Why outside perspective keeps a system healthy

Douglas Thomas's psychological work on BDSM offers a useful, less moralised way to think about this than the language of devotion: any close system — a couple, a household, a dynamic — tends to drift over time without contact with perspectives from outside it. This isn't a comment on anyone's character. It's closer to systems theory than ethics. Outside friendships act as a kind of external reference point: not there to police the dynamic, simply there, living their own lives, offering an unintentional, ongoing reminder of how the wider world looks and feels. A dynamic that has that reference point available tends to stay more flexible and self-aware than one that doesn't — not because isolation is shameful, but because feedback from outside a system is one of the things that keeps any system oriented.

Carrying it into a world with its own opinions

The world outside the dynamic is not neutral about power-imbalanced relationships. Friendships, even warm and well-meaning ones, can carry assumptions — about who has the power, who is at risk, what a relationship built this way must really mean. Extraordinary Protection extends naturally into this territory: part of what a dominant carries is helping a submissive move through these friendships without needing to constantly defend what they've chosen. Yes Sir and What Would Master Do operate here too, quietly — the orientation that lets someone move through a friendship that doesn't fully understand the dynamic with steadiness rather than apology.

A structural foundation, lightly worn

Rubel and Fegatofi both write, in their own ways, about how much of a healthy long-term M/s structure depends on agreements made explicit rather than assumed. Outside friendships are exactly this kind of territory: better named clearly in advance — what's shared, what isn't, how much protocol travels — than left to be improvised, person by person, in the middle of someone else's dinner party. Done well, this groundwork is rarely visible. It simply means that when a friendship and the dynamic meet, as they inevitably will, the dynamic has already decided how to hold that meeting — with Life as a Ceremony and Sacredness intact, rather than scrambled together on the spot.

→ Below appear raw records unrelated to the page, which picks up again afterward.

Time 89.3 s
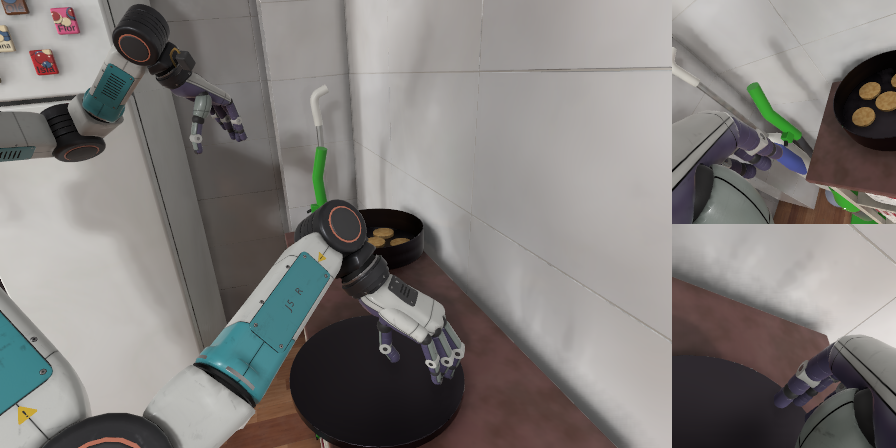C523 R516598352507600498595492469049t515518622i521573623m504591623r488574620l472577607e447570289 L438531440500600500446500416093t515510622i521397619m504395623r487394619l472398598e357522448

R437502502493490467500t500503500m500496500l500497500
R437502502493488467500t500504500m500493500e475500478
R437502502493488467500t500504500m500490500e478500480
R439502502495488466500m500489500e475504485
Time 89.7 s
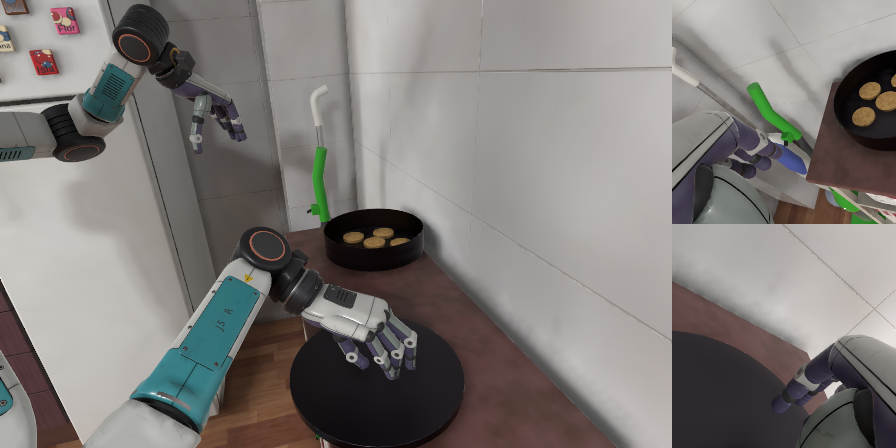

[ Personal anecdote or teaching, to be added later. ]

Connected Patterns

This pattern is grounded in Why Would You and The Nature of Your Relationship — what continuing to choose the dynamic, freely, actually rests on. It draws on Needs, Wants, and Non-Negotiables, held inside The Contract through Structured Agreements and the Protocol Gradient. It is closely related to Vanilla, and depends on Extraordinary Protection, Yes Sir, and What Would Master Do for how the dynamic is carried into spaces that may not understand it. The Collar offers one shape this carrying can take, and Life as a Ceremony and Sacredness are what keep it intact while doing so. It sits beside Relations with Family and Friends and Engaging Others.

"Let there be spaces in your togetherness, and let the winds of the heavens dance between you... And stand together, yet not too near together: for the pillars of the temple stand apart, and the oak tree and the cypress grow not in each other's shadow." — Kahlil Gibran, The Prophet (1923), "On Marriage."